If I need to use the word "quota" in both the plural and the singular, what is the correct form?
Is it "several quota" and "one quotum" or "several quotas" and "one quota"?
If I need to use the word "quota" in both the plural and the singular, what is the correct form?
Is it "several quota" and "one quotum" or "several quotas" and "one quota"?
Merriam-Webster's Eleventh Collegiate Dictionary (2003) confirms the derivation that appears in medica's second comment above:
quota n [ML, fr. L quota pars, how great a part] (1618)
The Eleventh Collegiate's entry for quota doesn't include a plural form of the word, but that indicates that the plural form is simply quotas, because Merriam-Webster's typically includes a word's plural form only when that form varies from the standard English form of -s (as in the entries for quality ["n, pl -ties"], quantum ["n, pl quanta"], and sheep ["n, pl sheep"]) or when multiple plural forms are in fairly common use (as in the entries for agendum ["n, pl -da or -dums"] and zero ["n, pl zeros also zeroes"]) or when the plural might be mistakenly rendered as -es instead of -s (as in the entry for solo ["n, pl solos"]).
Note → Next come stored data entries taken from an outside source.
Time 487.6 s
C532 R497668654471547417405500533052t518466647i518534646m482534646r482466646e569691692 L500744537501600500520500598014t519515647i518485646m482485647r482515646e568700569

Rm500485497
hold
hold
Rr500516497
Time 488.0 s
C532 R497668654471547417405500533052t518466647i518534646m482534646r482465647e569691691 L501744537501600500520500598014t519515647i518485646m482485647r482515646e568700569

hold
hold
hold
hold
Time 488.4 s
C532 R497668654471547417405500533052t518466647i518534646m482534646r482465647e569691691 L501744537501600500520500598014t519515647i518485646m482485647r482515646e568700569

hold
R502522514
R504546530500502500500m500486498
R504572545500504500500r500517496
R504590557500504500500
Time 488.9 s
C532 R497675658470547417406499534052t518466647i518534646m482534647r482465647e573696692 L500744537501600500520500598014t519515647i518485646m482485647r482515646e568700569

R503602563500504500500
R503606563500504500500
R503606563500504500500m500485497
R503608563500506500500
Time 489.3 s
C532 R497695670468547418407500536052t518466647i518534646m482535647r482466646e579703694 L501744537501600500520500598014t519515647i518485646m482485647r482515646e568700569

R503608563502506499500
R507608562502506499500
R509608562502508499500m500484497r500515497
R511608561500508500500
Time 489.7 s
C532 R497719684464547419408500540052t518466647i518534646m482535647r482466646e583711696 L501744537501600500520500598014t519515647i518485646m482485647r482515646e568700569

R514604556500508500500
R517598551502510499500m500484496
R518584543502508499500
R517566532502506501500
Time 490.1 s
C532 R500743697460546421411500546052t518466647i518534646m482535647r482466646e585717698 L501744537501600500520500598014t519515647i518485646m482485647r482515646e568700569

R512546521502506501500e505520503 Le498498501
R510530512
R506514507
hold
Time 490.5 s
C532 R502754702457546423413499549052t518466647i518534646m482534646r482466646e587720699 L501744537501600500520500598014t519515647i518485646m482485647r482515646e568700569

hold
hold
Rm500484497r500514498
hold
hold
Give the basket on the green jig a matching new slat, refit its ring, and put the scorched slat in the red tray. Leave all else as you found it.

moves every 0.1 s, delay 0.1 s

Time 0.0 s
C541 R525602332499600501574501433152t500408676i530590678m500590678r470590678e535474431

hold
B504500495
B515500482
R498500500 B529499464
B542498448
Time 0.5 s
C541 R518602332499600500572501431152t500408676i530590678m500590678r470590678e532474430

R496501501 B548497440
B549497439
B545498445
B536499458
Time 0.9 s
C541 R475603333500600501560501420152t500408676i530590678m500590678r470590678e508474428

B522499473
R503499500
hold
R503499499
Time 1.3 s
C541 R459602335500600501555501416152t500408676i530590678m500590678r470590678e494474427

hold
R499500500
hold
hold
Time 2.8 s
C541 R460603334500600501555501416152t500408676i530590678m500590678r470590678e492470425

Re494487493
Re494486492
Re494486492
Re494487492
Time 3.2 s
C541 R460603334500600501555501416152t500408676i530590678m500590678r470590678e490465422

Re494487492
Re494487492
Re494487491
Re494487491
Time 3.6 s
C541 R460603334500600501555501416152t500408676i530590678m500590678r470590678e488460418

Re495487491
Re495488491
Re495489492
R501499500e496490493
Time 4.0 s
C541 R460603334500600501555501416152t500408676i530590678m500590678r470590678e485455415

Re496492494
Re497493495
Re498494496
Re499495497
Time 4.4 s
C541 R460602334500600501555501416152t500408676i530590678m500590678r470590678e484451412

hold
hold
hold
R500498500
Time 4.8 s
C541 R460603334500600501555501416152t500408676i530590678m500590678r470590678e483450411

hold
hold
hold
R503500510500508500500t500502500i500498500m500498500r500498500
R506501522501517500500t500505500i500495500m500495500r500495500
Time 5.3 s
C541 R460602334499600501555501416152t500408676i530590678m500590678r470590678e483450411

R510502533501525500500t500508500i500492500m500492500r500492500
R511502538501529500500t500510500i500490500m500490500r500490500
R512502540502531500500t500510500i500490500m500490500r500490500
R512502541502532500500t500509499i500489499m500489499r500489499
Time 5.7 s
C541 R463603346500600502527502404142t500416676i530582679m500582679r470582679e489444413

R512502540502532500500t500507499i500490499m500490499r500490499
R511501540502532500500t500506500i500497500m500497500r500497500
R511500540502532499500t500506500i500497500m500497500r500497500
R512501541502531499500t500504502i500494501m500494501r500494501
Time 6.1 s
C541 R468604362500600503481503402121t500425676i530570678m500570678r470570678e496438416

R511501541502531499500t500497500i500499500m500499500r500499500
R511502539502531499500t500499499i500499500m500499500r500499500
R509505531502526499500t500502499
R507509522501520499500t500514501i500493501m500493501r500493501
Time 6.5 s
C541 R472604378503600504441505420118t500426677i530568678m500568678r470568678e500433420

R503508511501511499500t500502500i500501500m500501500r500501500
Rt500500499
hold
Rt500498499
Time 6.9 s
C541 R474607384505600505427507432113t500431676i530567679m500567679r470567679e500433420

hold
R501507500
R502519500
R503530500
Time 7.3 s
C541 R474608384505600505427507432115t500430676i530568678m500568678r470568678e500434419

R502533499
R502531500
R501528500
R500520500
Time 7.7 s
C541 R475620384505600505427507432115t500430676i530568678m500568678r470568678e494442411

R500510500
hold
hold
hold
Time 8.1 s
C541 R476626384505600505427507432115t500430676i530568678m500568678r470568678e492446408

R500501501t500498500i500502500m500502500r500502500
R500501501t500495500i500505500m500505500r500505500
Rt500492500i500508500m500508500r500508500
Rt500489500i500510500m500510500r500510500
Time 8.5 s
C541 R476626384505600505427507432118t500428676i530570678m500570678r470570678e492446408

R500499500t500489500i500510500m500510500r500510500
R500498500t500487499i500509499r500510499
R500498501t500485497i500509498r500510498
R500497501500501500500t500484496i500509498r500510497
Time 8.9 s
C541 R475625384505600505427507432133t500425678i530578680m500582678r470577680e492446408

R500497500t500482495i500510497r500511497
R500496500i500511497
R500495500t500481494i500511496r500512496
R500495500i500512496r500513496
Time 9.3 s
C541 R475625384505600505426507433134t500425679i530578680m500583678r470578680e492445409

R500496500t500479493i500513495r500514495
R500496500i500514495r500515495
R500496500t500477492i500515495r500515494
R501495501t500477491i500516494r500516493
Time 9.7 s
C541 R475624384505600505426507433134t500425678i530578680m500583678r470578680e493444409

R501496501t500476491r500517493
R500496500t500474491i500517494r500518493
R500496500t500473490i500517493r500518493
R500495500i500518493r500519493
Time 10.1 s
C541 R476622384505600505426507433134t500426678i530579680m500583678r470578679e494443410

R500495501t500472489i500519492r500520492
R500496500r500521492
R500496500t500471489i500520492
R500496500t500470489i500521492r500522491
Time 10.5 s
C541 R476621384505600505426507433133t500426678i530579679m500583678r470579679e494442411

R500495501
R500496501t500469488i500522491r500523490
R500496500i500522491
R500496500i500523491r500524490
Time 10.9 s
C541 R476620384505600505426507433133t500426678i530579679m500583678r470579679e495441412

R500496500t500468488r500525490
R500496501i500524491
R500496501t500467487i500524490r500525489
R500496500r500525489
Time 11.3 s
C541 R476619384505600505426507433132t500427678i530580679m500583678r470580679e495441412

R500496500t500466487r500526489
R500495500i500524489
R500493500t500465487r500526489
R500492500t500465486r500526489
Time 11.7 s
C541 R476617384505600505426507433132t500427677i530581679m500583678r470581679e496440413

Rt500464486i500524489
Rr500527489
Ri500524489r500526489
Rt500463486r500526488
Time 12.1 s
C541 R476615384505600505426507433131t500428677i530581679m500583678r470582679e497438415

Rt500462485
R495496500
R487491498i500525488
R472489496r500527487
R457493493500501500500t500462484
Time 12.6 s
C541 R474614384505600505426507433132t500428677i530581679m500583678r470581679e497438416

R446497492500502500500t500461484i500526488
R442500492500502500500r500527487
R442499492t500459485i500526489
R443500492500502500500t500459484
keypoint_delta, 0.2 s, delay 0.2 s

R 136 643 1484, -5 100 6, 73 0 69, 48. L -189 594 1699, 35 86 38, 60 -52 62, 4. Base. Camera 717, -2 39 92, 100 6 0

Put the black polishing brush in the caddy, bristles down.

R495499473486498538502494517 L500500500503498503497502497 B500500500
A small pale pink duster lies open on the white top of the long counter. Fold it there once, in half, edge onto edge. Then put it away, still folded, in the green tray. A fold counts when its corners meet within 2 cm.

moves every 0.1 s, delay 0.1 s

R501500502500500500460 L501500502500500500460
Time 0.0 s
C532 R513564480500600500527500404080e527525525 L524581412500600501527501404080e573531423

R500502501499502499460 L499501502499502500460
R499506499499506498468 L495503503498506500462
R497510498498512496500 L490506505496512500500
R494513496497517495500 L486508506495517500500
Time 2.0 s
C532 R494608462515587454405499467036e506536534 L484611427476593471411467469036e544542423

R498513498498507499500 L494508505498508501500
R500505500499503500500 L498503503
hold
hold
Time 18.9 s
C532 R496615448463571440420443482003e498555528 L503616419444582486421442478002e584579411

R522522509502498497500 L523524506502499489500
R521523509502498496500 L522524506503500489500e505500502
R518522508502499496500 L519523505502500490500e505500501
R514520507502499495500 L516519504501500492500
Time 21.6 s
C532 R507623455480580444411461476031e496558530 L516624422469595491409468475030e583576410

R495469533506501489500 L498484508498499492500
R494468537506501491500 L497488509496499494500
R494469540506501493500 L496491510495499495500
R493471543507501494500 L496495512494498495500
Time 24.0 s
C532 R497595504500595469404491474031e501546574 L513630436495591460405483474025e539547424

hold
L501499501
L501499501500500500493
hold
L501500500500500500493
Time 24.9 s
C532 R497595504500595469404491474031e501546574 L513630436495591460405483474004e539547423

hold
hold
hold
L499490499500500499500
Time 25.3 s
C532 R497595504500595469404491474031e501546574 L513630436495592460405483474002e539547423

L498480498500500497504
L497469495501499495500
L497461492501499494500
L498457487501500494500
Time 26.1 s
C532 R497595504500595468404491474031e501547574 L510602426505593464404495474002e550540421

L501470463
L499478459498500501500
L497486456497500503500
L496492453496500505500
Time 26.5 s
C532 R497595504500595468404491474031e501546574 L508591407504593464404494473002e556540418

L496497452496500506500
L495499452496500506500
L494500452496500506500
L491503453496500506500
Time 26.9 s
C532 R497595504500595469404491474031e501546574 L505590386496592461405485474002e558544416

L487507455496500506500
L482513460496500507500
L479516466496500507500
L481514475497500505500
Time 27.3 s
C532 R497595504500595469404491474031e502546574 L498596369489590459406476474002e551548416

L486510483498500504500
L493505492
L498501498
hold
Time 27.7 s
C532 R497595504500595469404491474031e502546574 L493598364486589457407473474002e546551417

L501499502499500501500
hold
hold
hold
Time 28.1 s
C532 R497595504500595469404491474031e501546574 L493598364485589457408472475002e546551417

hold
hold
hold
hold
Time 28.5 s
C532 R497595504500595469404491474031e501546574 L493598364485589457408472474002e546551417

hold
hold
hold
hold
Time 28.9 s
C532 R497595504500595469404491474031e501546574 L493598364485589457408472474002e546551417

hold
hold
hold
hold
Bryan Garner, Garner's Modern American Usage (2003) offers this useful general advice on how to deal with plurals of "borrowed words":
Words imported into the English language from other languages—especially Greek, Latin, French, and Italian—present some of the most troublesome aspects of English plurals. Many imported words become thoroughly naturalized; if so, they take an English plural. But if a word of Latin or Greek origin is relatively rare in English—or if the foreign plural became established in English long ago—then it typically takes its foreign plural.
One reliable guide is this: if in doubt, use the native-English plural ending in -s. That way you'll avoid the mistakes involved in hypercorrection, which is rampant with false foreign plurals (as when people say or write ignorami instead of ignoramuses, thereby betraying something quite ironic). ... Many writers who try to be sophisticated in their use of language make mistakes such as ignorami and octopi—unaware that neither is a Latin noun that, when inflected as a plural, becomes -i. The proper plural of the Greek word octopus is octopodes; the proper English plural is octopuses.
Garner acknowledges the existence of various exceptions (such as crises, criteria, and phenomena) and "extremely close calls" (such as cactuses/cacti and millenniums/millennia). But in the long run, he argues, a grandiose notion of fidelity to the Latin or Greek sources of English borrowed words may serve writers ill:
It's pedantic and prissy to say that politicians attend fora, enter auditoria, ascend rostra, and speak in favor of referenda.